Não se trata de cumprimento de normas, doutrinas e preceitos estáticos burocráticos, mas tendo por base o amor e a misericórdia, ver na Lei aquilo que conduz à plenitude da vida humana. Na compreensão de Jesus, a Lei não deve ser observada simplesmente por ser lei, mas por aquilo que ela traz de justiça. Deus é amor, mas também é justiça. A justiça de Deus é plena de misericórdia. Não se cumpre a Lei através de observâncias minuciosas, criando uma estrutura escravizante.
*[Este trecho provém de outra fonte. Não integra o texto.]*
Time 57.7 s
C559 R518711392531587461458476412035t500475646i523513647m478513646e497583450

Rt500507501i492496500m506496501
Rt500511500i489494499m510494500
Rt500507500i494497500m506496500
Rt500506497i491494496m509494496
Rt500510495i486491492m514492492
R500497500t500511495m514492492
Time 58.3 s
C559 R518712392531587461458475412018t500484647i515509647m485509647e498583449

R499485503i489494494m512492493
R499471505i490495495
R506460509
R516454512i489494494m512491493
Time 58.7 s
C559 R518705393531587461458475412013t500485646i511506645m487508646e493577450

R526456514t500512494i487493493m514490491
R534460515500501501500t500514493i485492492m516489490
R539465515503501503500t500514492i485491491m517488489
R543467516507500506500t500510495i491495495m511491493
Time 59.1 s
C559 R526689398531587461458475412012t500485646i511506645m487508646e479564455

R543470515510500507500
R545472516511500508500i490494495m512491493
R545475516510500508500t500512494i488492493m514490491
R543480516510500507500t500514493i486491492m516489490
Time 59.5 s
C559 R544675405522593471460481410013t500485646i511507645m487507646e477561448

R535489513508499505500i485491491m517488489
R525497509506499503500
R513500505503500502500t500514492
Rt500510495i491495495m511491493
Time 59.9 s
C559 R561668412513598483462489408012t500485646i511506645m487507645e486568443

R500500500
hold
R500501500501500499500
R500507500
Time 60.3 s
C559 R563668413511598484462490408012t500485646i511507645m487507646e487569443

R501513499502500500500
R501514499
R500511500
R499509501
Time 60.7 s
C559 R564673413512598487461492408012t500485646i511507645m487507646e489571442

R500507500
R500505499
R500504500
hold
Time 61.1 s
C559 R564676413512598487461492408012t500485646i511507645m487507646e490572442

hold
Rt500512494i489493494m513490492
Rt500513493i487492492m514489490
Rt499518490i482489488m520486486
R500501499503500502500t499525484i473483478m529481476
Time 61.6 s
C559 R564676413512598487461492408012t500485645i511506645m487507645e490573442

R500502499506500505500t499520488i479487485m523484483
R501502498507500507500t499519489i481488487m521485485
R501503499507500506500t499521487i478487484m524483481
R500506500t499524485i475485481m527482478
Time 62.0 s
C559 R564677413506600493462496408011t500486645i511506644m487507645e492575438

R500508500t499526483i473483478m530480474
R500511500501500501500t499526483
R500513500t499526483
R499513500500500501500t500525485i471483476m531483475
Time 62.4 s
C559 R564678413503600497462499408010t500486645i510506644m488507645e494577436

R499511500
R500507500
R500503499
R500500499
Cumprir a Lei é buscar nela a inspiração para a prática da justiça e da misericórdia, afim de que a pessoa tenha vida e relações de amorosidade mais fraternas. Como o próprio Mateus assim o definiu mais adiante: “Busquem, pois, em primeiro lugar o Reino de Deus e a sua justiça, e todas essas coisas serão acrescentadas a vocês”. (Mt 6,33)

“Não penseis que vim abolir a Lei e os Profetas. Não vim para abolir, mas para dar-lhes pleno cumprimento”. (Mt 5,17) Ele viveu intensamente a proposta da Lei, mas movido pelo espírito de amorosidade, compaixão e misericórdia para com os pequenos. Jesus vai além da escrita da Lei, dando-lhe vida na vida das pessoas que com ele conviviam. Também nós somos chamados e enviados a ser em nós a letra viva da Lei que liberta e salva. Tudo isso sem a necessidade de juramentos, até porque a mentira e a desconfiança pervertem as relações humanas. Jesus exige de cada um de nós um novo relacionamento em que sejamos verdadeiros e responsáveis na nossa prática de fé. A regra de vida para o cristão que segue os passos de Jesus são as “Bem Aventuranças”. Nelas está contido o projeto de vida sonhado por Deus para a humanidade. Que sejamos coerentes na nossa vivência da fé, seguindo o conselho dado por Jesus: “Seja o vosso ‘sim’: ‘Sim’, e o vosso ‘não’: ‘Não’. Tudo o que for além disso vem do Maligno”. (Mt 5,37)

 


Francisco Carlos Machado Alves conhecido como Chico Machado, foi da Congregação do Santíssimo Redentor, os Redentorista, da província de São Paulo. Reside em São Felix do Araguaia no Mato Grosso e é agente de Pastoral na Prelazia de São Felix desde 1992. Sua atividade pastoral é junto aos povos indígenas da região: Xavante, Kayabi, Karajá, dentre outros. Mestre em Educação atua na formação continuada de professores Indígenas, nas escolas das respectivas aldeias.